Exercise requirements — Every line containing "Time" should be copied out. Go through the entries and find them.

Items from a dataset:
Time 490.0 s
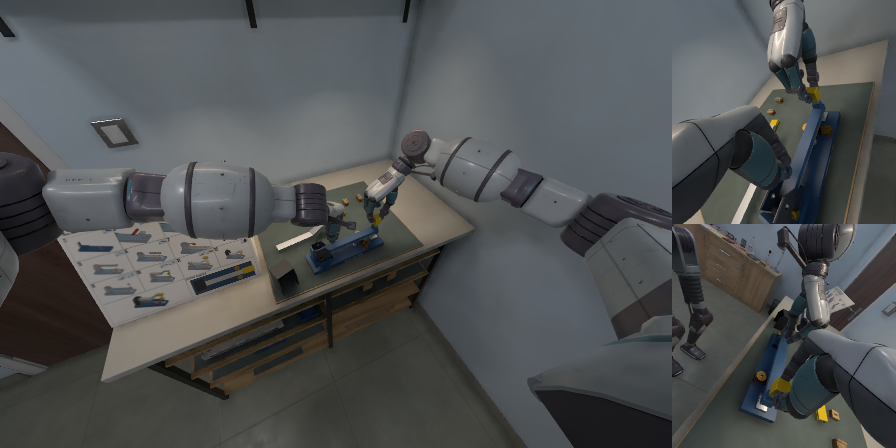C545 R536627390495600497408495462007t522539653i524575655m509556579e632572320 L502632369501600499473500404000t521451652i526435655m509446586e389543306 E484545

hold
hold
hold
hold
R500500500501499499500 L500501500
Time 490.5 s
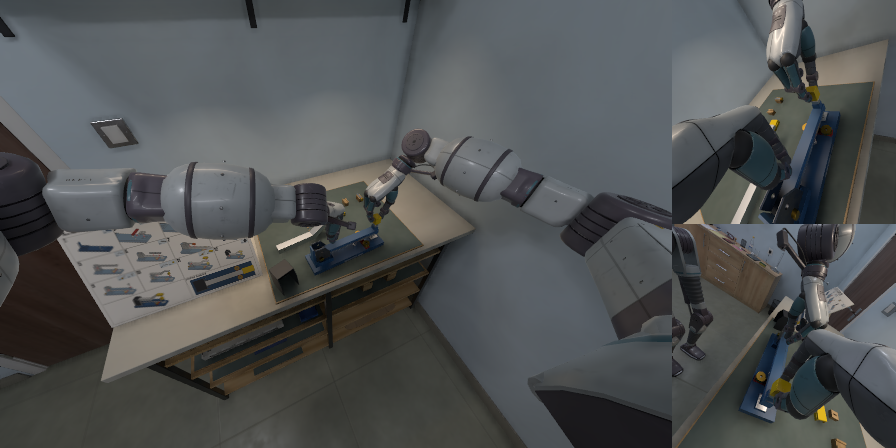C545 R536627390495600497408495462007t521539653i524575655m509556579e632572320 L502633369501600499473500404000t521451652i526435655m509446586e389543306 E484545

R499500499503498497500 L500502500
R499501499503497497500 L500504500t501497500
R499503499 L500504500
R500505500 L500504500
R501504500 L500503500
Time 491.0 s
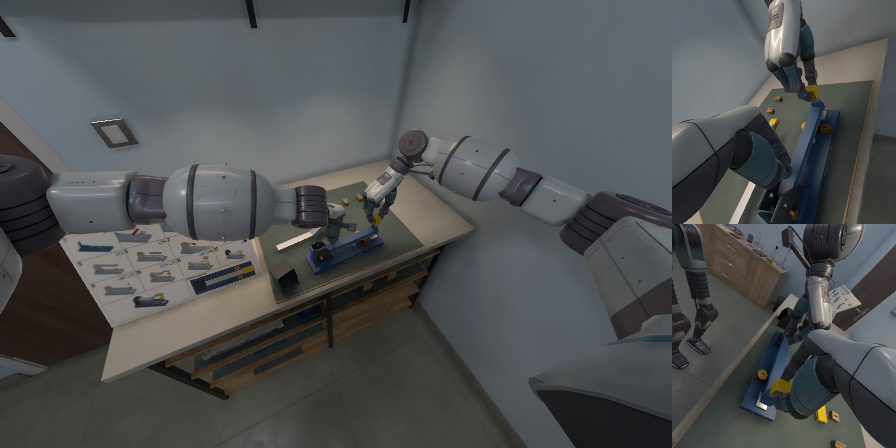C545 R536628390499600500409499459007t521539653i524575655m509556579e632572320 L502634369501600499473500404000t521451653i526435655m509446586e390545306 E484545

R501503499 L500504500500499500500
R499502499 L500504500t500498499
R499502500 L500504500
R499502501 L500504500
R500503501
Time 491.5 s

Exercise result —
Time 490.0 s
Time 490.5 s
Time 491.0 s
Time 491.5 s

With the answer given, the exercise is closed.